Jeffrey Bigham - Discovering Humans and Loops During ML Feature Development
Solving problems with AI is a messy iterative process that is a far cry from the simple loops we sometimes hear about. 17 years ago, I set out to build my first system that would describe visual images for people who are blind, and I’m still working on it. In this talk, I’ll review the humans and loops uncovered while working on what seems like a straightforward problem, as an illustrative example of the twists and turns of technology and people that sometimes come together to deepen our understanding.
Carla Pugh - New Directions and New Data to Inspire the Next Evolution of AI in Precision Surgery
Advancements in precision surgery are heavily dependent on seamless and efficient access to value added information regarding patient anatomy, physiology and disease as well as care team coordination and decision making. AI has been heralded as a central tool to facilitate new and exciting advances in precision surgery. To date, there has been notable success in using AI to analyze surgical procedure videos. The ultimate goal is to enable real time warning capabilities for surgical errors and automated teleconsultation that can help to improve patient outcomes. Despite the recent success in using AI to analyze surgical videos, we are far from achieving our long-sought goal of real time AI integration into the surgical workflow. In this talk, I will discuss the paradigm shift that must take place in our thinking, our research, and our technology development strategies in order to properly situate AI for successful integration into surgical care.

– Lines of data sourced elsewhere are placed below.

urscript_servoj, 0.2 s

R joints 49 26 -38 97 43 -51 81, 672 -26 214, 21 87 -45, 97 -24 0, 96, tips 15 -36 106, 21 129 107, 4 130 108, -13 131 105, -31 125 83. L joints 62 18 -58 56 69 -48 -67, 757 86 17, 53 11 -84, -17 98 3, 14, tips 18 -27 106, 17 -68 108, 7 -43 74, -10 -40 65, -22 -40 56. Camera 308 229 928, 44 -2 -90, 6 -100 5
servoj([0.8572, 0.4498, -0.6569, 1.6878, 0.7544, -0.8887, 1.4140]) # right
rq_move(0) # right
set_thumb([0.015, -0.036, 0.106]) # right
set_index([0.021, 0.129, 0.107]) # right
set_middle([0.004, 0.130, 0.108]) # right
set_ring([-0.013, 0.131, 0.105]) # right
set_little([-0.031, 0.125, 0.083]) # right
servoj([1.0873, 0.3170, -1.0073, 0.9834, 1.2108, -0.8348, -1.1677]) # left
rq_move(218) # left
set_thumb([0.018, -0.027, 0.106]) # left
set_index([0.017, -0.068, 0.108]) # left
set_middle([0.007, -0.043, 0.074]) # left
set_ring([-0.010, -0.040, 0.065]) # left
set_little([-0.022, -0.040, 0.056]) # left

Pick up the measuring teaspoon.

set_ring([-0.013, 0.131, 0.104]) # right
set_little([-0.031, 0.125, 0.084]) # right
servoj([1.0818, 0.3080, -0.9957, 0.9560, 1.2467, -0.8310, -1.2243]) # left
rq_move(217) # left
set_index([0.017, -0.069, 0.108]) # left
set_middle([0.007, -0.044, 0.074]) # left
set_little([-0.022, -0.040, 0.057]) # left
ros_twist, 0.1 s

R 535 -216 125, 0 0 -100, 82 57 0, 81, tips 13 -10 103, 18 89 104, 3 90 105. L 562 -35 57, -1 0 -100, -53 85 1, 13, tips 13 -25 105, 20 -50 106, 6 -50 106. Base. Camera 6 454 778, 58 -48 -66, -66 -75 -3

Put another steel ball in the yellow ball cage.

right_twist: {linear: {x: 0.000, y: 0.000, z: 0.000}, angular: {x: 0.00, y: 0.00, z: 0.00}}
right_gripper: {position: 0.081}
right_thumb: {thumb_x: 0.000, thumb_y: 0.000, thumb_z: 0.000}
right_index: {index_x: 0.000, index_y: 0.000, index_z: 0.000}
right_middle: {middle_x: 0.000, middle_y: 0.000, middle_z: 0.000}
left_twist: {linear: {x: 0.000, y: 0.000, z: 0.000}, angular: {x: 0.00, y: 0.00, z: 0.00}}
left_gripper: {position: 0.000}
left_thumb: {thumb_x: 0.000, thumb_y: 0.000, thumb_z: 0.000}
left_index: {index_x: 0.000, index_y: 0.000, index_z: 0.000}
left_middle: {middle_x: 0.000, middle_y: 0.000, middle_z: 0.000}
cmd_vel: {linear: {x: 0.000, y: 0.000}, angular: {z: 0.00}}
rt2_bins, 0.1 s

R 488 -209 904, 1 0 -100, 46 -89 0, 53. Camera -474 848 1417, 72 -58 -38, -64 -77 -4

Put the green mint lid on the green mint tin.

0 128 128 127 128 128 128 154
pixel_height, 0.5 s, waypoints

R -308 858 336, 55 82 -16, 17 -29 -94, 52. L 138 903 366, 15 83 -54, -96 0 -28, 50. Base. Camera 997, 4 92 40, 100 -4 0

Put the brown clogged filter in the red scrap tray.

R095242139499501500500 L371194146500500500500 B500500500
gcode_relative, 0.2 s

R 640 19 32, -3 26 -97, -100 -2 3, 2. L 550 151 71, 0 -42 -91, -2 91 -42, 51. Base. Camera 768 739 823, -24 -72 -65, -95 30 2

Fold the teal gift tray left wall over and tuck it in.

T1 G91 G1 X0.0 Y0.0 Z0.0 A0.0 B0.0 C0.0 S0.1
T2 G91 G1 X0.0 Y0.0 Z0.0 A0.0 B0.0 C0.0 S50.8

Tanzeem Choudhury - Creating Unified Digital Mental Health Solutions where Patients and Providers are in Charge
We constantly hear about the role of technology and artificial intelligence as a game-changer for healthcare. Mental health is an area that has received increasing attention in tech. During the pandemic efforts to integrate AI into mental health services has grown. In my talk, I will discuss why technologists should not assume that AI tools will always perform well when deployed but also highlight ways we can create solutions that address both patient and provider needs and improve access, outcome, and quality of mental health care.